Com isso, havendo a oportunidade de escolher entre a manutenção da habilitação e a longa inabilitação por 8 anos, senadores já satisfeitos com o impeachment poderiam se compadecer de Dilma mais facilmente. (…)
(Continuação da análise original: AQUI.)
II. A quarta opção do STF
Este blog listou no post anterior 3 opções básicas do STF na decisão ainda não tomada sobre os mandados de segurança contra o fatiamento inconstitucional e a favor da inabilitação de Dilma. Agora indica uma quarta, que, na verdade, é uma simples derivação lógica da hipótese 2 original:
Manter o impeachment, anulando apenas a segunda votação, mas determinando que esta seja refeita (e eventualmente como refazê-la).

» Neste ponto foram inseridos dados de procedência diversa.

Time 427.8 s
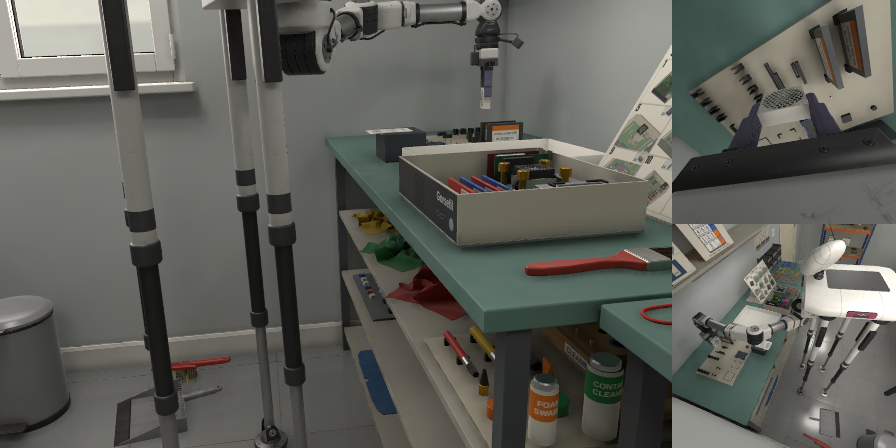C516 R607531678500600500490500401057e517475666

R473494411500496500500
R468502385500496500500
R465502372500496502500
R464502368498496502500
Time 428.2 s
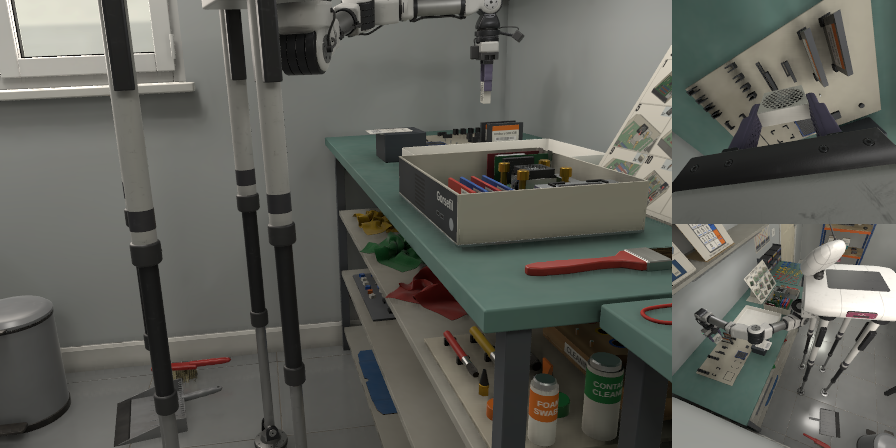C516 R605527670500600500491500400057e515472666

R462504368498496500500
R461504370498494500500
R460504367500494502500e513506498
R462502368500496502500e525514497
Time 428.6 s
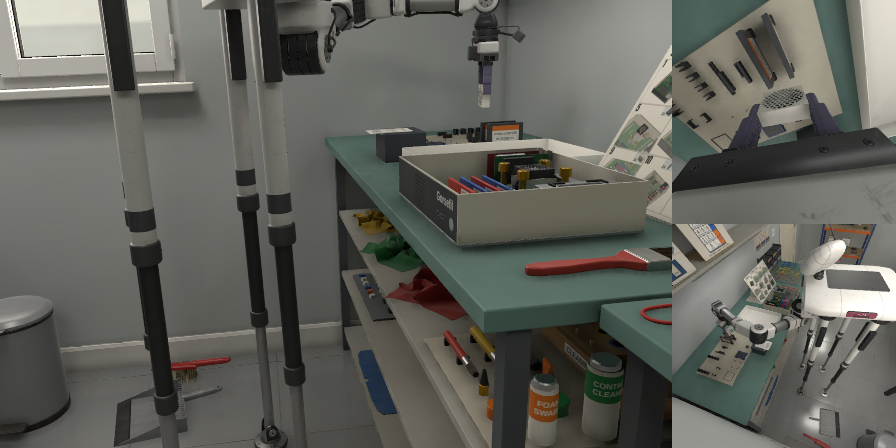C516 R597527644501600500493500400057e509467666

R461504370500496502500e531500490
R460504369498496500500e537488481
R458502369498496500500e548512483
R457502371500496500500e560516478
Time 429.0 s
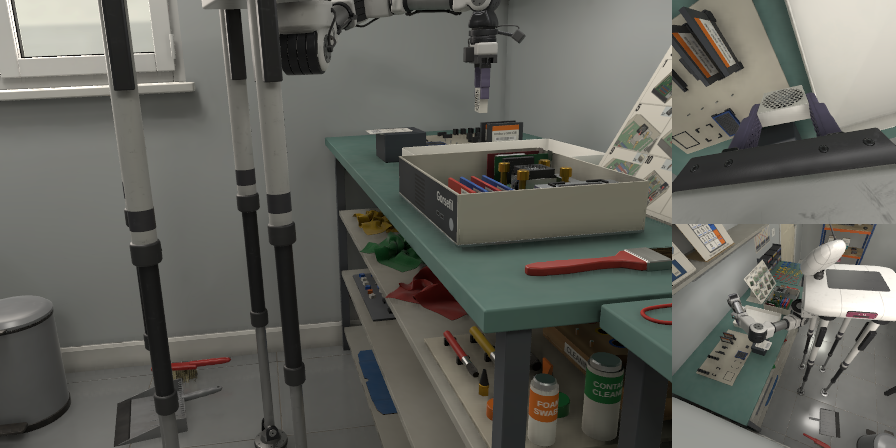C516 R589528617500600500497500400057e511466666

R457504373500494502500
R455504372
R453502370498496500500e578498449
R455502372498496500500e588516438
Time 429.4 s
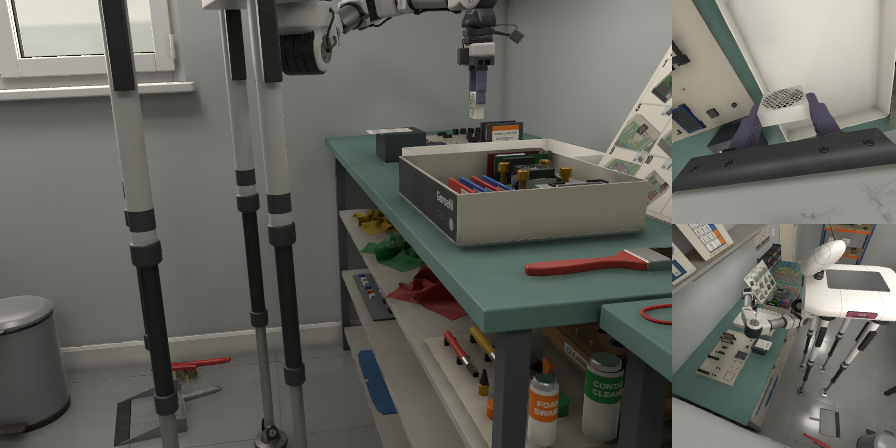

Neste caso, o STF admitiria a tese esdrúxula de Lewandowski e seus assessores sobre o artigo 52, mas não a interpretação esdrúxula da Lei 1.079 em relação ao modo como a votação deveria ser feita.
Na prática, seria uma maneira de legitimar a primeira votação, evitando novos recursos da defesa de Dilma em relação ao resultado do impeachment, e de abrir a possibilidade (igualmente esdrúxula, reitero) de que o Senado discuta, por exemplo, o prazo de inabilitação da petista até o limite máximo de oito anos, de preferência impondo como prazo mínimo o período até as próximas eleições presidenciais para evitar a possibilidade ainda mais esdrúxula de que um(a) presidente possa voltar ao seu próprio governo em outro cargo após ser afastado por crime de responsabilidade.
Reiteiro que também isto, claro, iria contra a decisão do MS do caso Collor, na qual a PGR, com endosso do relator Carlos Velloso, apontava que a CF de 1988 revogou o trecho da Lei 1.079 sobre o prazo da inabilitação ao fixá-lo em oito anos “sem possibilidade de graduação”.
Diante de tamanho imbróglio, manter tudo como está (hipótese 3) ainda é a solução mais provável em se tratando de uma Corte corporativista, condescendente e formada por maioria indicada por presidentes petistas.
Convém a nós, brasileiros, no entanto, lutar sempre pelo melhor, preparados para o pior.